Tool Calling

Mastering Tool Calling: From Theory to Production

March 30, 2026
11 min read

Tool calling transforms LLMs from text generators into action-taking agents. By giving models the ability to call functions, you enable them to interact with databases, APIs, and external systems. This guide covers everything from basic tool definitions to production-grade function execution.

Understanding Tool Calling

Tool calling (also called function calling) allows LLMs to request execution of predefined functions. The model doesn't execute functions directly - it outputs structured requests that your code executes. This separation is crucial for security and reliability. The LLM decides when and how to use tools based on function descriptions you provide.

Defining Effective Tools

Tool definitions include name, description, and parameter schema. Write clear, specific descriptions - the LLM uses these to decide when to call the tool. Use descriptive parameter names. Provide examples in descriptions. Keep tools focused on single responsibilities. A tool that does too much confuses the model.

tools = [
    {
        "name": "search_database",
        "description": "Search the product database for items matching the query. Use this when users ask about product availability, prices, or specifications.",
        "parameters": {
            "type": "object",
            "properties": {
                "query": {
                    "type": "string",
                    "description": "The search query, e.g. 'wireless headphones under $100'"
                },
                "limit": {
                    "type": "integer",
                    "description": "Maximum number of results to return (default: 5)"
                }
            },
            "required": ["query"]
        }
    }
]

Implementing Safe Tool Execution

Never execute tool calls blindly. Validate all parameters before execution. Implement rate limiting to prevent abuse. Use timeouts to prevent hanging. Sanitize inputs to prevent injection attacks. For destructive operations (delete, update), require explicit confirmation. Log all tool executions for auditing.

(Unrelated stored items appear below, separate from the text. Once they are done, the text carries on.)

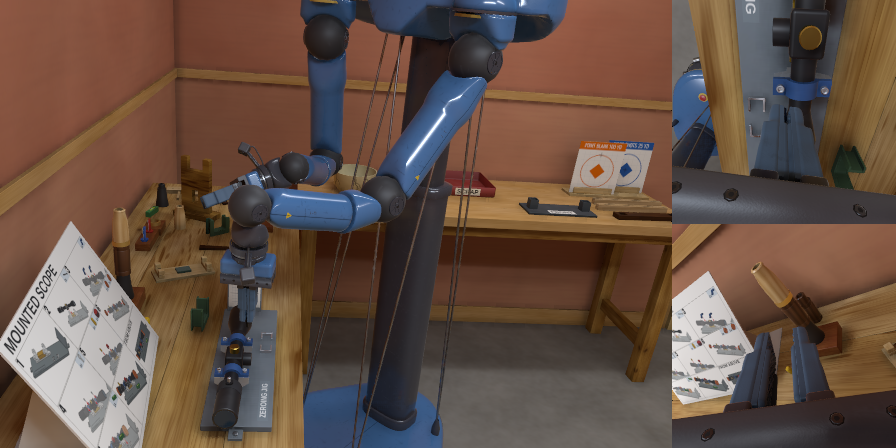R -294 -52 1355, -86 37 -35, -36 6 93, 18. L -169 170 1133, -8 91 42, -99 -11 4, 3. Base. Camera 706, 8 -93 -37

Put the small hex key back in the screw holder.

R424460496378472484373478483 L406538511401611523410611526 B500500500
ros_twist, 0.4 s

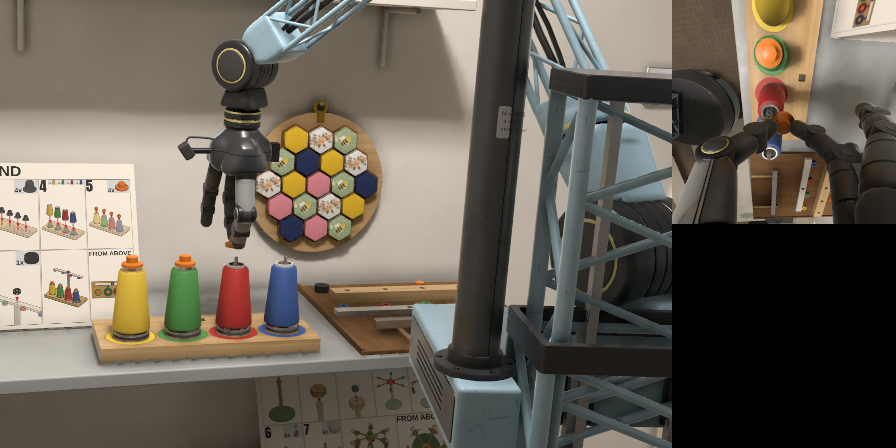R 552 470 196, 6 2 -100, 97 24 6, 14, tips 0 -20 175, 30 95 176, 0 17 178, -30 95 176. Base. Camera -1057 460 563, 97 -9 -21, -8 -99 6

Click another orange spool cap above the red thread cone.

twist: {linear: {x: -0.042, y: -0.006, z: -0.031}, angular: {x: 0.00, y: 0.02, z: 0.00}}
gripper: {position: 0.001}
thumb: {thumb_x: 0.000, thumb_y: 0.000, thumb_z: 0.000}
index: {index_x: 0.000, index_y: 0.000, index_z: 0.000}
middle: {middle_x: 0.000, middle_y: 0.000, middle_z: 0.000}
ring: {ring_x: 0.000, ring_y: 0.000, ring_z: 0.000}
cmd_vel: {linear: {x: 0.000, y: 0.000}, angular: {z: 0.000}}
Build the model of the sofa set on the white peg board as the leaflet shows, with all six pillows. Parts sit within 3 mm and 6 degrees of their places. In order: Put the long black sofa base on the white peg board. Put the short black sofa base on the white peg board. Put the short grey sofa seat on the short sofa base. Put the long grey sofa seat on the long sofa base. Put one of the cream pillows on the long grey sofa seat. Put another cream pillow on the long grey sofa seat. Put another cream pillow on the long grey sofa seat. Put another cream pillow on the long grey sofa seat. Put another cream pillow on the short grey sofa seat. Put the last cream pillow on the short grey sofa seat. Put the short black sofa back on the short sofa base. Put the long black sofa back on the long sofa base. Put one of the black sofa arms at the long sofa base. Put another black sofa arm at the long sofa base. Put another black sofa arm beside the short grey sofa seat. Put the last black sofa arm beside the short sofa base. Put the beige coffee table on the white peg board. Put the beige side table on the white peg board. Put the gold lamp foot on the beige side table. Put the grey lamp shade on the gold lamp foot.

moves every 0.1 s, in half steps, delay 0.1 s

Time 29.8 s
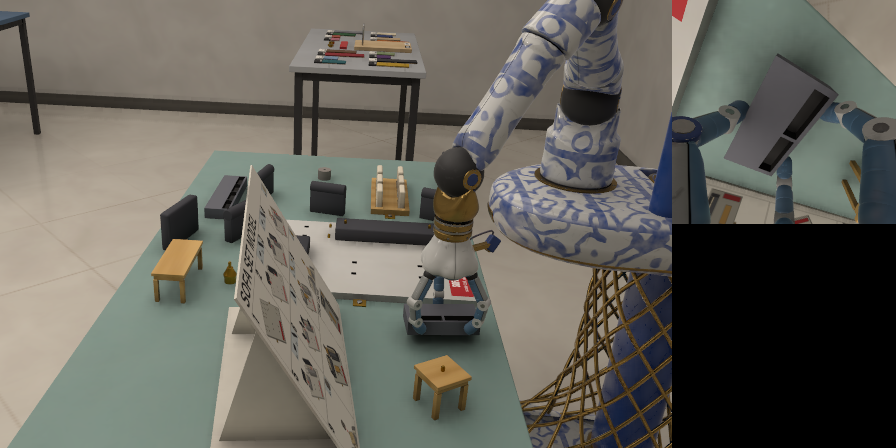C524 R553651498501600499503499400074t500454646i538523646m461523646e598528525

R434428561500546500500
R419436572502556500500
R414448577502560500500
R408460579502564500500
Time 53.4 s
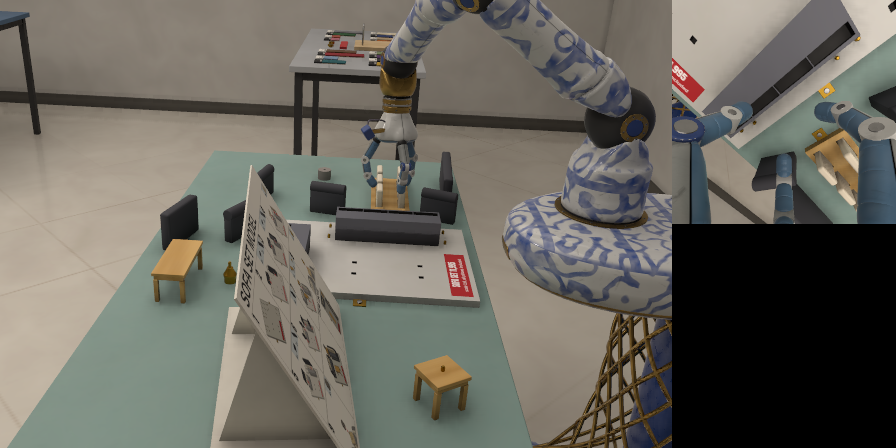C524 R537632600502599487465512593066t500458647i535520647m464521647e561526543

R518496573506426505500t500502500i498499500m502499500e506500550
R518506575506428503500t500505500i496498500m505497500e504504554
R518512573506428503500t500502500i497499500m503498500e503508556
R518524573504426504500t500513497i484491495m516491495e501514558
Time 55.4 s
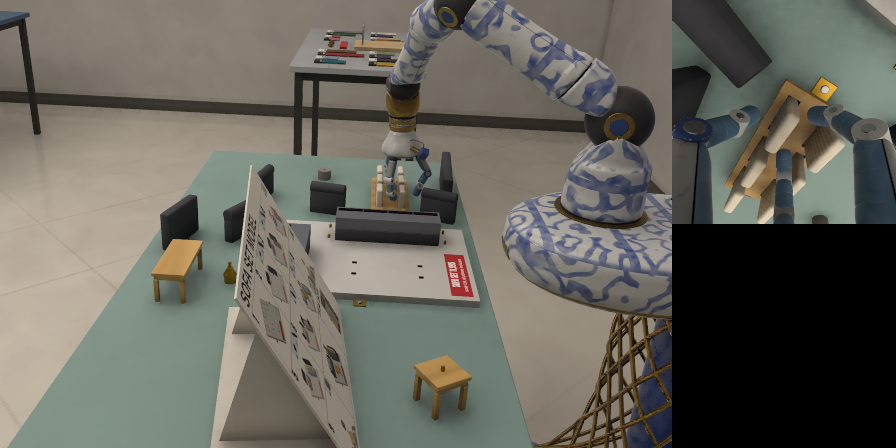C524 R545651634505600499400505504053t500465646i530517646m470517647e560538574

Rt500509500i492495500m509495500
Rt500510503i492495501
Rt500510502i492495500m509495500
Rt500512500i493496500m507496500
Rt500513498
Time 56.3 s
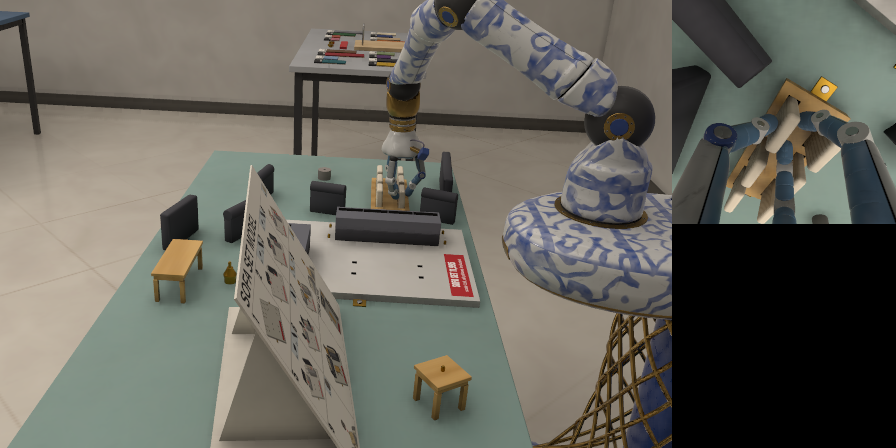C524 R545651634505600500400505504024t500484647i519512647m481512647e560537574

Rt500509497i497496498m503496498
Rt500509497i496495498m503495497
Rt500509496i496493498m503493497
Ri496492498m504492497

Handling Tool Errors Gracefully

Tools will fail - databases go down, APIs timeout, parameters are invalid. Catch exceptions and return informative error messages to the LLM. The model can then retry with different parameters or choose alternative approaches. Don't expose internal error details that could leak sensitive information.

Database Tool Calling Patterns

For database operations, create separate tools for read and write operations. Read tools can be more permissive. Write tools need strict validation. Use parameterized queries to prevent SQL injection. Implement row-level security. Consider read-only database replicas for tool queries to protect production data.

API Integration Best Practices

When tools call external APIs, implement retry logic with exponential backoff. Cache responses when appropriate. Set reasonable timeouts. Handle rate limits gracefully. For APIs requiring authentication, manage credentials securely - never pass them through the LLM. Consider using API gateways for additional security and monitoring.

Conclusion

Tool calling is what makes AI agents truly useful. By following these patterns - clear definitions, safe execution, graceful error handling - you can build reliable systems that interact with the real world. Start with simple read-only tools, validate thoroughly, and expand capabilities incrementally.